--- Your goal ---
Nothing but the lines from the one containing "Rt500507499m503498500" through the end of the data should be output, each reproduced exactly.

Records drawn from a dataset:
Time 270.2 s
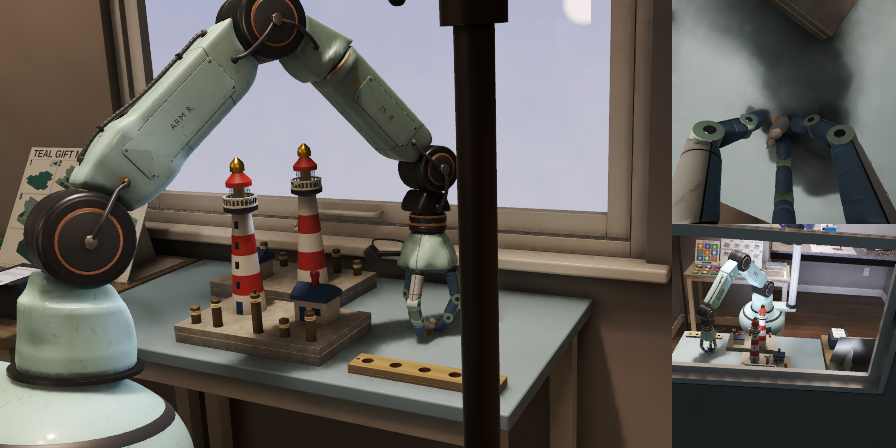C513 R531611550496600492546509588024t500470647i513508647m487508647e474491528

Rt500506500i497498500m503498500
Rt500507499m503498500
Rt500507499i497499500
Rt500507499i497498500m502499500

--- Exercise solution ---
Rt500507499m503498500
Rt500507499i497499500
Rt500507499i497498500m502499500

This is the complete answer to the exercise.